Se você perto de um computador ou TV no início deste mês, você não poderia escapar da história sobre um passageiro violentamente arrastado de um avião lotado da United Airlines. Em vez de se concentrar no vídeo ou nas minúcias dos contratos de transporte de passageiros, vamos olhar para uma grande história do segundo dia: o que o pesadelo de relações públicas significava para o negócio da United.

Adivinhe qual dessas três manchetes teve melhor desempenho:

Fortune: Aqui está o quanto as ações da United Airlines cairam depois da Controvérsia da Remoção de Passageiros

Gizmodo: United perde US$ 800 milhões em valor após passageiro ser arrastado fora do avião

MarketWatch: As ações da United estão caindo 3% e arrancando US$ 675 milhões do valor de mercado da compania aérea

A segunda manchete explodiu com a competição. Mas o “porquê” por trás de seu sucesso é muito mais importante do que olhar para as métricas sozinho; Os números nem sempre são replicáveis, mas a lógica subjacente é.

Não importa quão grande o seu conteúdo é, se você não o prepara corretamente, poucos irão lê-lo ou o compartilharão. Escrever uma grande manchete e escolher uma imagem de capa dinâmica para cada artigo importa mais agora do que nunca — em um feed do Facebook tão lotado que já está desativando links para o vídeo, você está jogando um jogo de soma zero para a atenção do seu público. Essa manchete e imagem são freqüentemente tudo que alguém vai olhar.

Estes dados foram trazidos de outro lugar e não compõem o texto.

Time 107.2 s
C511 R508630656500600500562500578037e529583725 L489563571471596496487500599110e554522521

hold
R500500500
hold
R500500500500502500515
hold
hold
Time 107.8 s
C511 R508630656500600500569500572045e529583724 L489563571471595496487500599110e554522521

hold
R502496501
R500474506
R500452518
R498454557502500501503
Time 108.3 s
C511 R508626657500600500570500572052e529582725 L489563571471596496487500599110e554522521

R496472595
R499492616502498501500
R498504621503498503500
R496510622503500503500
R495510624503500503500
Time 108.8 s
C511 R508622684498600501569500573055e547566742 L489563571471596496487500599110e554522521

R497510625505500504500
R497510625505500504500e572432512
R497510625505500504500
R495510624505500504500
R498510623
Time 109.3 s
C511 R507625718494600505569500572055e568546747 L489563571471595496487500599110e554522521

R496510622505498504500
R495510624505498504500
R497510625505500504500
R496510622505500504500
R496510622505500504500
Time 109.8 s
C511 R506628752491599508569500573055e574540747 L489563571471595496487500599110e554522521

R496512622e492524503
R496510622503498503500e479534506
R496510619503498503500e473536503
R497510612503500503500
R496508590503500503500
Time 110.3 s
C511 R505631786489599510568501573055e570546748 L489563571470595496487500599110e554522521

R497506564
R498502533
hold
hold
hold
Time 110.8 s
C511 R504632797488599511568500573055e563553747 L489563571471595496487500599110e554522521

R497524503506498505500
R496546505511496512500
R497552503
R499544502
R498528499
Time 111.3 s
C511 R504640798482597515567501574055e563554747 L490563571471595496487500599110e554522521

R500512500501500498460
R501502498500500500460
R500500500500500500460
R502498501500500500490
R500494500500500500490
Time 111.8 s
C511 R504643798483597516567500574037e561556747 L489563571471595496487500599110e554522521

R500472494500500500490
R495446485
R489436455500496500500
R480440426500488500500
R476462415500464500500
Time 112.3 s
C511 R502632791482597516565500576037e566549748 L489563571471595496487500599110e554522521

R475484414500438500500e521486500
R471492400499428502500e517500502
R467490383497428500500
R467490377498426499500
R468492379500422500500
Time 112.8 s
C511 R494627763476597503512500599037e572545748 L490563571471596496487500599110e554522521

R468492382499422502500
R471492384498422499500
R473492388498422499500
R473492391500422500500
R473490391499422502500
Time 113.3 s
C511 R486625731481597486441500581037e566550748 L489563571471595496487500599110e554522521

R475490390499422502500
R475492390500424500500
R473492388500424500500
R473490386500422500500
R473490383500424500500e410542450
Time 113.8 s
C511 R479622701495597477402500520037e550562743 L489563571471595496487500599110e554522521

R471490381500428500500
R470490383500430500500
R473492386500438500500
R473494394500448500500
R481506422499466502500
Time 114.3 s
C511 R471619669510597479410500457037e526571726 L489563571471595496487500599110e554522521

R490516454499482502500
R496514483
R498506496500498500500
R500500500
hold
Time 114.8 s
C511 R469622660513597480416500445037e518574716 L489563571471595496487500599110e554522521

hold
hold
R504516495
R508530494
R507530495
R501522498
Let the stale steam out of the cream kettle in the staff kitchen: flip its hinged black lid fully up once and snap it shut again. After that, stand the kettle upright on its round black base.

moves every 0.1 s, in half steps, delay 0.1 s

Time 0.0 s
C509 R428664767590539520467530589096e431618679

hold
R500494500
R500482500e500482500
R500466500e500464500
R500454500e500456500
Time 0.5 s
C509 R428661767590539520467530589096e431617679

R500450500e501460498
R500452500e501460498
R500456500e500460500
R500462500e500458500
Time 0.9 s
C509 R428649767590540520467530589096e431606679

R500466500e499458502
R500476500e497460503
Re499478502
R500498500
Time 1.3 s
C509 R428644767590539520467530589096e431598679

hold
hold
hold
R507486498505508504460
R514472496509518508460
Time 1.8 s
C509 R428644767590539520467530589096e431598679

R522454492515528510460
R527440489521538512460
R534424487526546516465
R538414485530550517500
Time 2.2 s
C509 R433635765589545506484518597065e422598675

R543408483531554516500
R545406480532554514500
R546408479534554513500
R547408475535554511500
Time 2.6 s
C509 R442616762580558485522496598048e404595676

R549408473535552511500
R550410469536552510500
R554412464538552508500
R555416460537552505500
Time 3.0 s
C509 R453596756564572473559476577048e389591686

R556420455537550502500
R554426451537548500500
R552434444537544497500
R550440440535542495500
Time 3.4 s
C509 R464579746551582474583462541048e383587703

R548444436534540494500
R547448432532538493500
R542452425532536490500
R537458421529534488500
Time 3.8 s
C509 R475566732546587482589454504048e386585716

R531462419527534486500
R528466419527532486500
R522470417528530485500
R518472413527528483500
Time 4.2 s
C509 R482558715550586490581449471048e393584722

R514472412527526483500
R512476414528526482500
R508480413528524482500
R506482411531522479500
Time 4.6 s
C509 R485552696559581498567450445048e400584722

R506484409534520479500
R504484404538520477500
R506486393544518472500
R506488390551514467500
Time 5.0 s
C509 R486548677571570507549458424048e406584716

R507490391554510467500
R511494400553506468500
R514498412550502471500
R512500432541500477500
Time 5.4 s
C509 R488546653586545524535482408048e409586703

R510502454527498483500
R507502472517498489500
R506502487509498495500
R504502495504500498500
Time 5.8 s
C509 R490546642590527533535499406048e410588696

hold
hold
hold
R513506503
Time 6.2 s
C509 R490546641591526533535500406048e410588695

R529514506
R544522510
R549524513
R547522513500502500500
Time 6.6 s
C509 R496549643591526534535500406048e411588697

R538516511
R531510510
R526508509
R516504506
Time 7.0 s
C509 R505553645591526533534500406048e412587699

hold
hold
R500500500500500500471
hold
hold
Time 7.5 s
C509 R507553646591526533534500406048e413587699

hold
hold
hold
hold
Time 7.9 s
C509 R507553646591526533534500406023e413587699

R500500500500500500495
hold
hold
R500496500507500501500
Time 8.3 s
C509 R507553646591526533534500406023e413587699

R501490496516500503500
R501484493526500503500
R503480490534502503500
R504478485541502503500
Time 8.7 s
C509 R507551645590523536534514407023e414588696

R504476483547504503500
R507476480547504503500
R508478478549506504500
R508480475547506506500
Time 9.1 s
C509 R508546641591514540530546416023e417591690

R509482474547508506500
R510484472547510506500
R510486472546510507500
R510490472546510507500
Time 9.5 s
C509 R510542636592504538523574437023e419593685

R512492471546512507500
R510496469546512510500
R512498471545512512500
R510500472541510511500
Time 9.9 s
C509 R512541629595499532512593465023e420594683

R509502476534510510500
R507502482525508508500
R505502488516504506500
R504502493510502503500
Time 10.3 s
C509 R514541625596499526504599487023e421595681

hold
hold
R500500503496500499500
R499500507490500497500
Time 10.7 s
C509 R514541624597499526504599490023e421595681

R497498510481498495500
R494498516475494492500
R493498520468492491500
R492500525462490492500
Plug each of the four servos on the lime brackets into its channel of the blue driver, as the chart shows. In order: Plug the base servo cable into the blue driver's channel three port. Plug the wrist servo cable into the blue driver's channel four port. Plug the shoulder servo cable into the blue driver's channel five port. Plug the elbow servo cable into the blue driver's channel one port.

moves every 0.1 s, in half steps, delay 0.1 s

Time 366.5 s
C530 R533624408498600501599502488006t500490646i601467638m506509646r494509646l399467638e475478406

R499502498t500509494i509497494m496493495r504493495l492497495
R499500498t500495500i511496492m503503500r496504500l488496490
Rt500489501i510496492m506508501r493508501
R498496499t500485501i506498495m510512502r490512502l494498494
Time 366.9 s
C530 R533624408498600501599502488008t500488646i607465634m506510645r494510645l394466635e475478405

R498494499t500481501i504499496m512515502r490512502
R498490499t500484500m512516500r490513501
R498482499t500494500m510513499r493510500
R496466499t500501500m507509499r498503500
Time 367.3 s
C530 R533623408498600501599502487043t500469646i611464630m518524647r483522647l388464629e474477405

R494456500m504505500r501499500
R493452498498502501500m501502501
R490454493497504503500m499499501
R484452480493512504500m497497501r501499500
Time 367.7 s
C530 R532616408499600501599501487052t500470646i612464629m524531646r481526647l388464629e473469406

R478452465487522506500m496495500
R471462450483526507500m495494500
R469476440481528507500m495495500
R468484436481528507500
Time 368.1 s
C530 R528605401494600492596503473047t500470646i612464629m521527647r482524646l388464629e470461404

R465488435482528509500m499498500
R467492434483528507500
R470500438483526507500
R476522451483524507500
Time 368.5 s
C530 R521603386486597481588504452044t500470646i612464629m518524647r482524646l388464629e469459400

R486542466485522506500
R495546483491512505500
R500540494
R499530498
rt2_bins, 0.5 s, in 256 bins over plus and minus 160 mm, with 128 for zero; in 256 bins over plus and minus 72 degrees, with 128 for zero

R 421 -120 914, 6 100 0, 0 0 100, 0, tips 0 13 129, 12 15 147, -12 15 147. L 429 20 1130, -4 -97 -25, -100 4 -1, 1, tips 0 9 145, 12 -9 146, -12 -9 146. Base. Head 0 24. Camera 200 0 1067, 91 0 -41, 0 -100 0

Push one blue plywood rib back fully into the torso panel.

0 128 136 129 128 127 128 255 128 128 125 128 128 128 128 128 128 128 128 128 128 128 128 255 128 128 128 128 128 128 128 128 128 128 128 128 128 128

Não escreva histórias ruins

A alquimia por trás das histórias de sucesso começa em não produzir lixo. Se você bconsegue uma grande manchete e imagem em um artigo sem valor, você vai chatear o seu público. Lembre-se do Upworthy em 2013? Bem, ao invés de fazer você adivinhar o que acontece em seguida, é assim: as pessoas fecham o seu site, ficam desinteressados por sua marca, e o Facebook esmaga seu modelo insustentável. Foi divertido, contudo.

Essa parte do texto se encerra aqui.